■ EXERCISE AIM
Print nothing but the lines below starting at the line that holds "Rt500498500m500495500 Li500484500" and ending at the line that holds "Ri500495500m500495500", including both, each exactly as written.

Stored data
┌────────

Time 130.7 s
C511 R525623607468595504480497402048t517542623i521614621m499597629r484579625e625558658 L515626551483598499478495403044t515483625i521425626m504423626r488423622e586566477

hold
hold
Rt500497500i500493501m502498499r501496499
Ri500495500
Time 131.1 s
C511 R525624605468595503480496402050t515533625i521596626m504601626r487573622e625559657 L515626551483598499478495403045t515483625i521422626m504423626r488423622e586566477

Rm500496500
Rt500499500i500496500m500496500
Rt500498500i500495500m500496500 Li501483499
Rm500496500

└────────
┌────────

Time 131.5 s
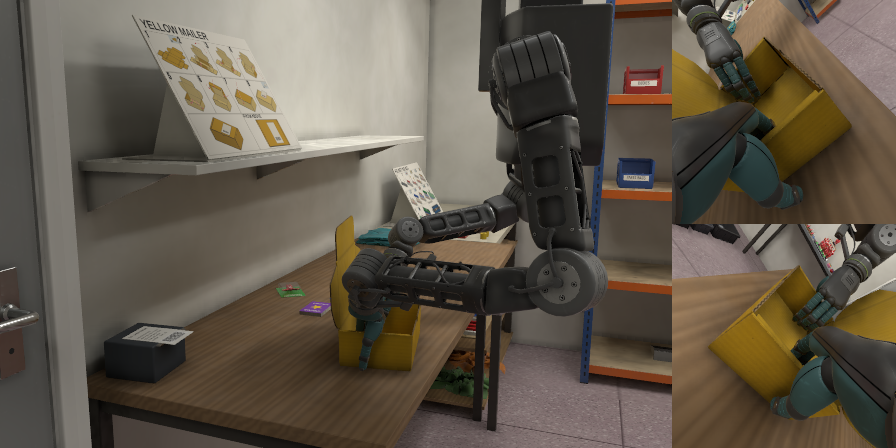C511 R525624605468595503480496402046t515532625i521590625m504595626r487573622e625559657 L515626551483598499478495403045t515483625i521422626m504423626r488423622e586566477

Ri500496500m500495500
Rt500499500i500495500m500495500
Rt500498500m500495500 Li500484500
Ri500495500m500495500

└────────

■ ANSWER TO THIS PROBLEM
Rt500498500m500495500 Li500484500
Ri500495500m500495500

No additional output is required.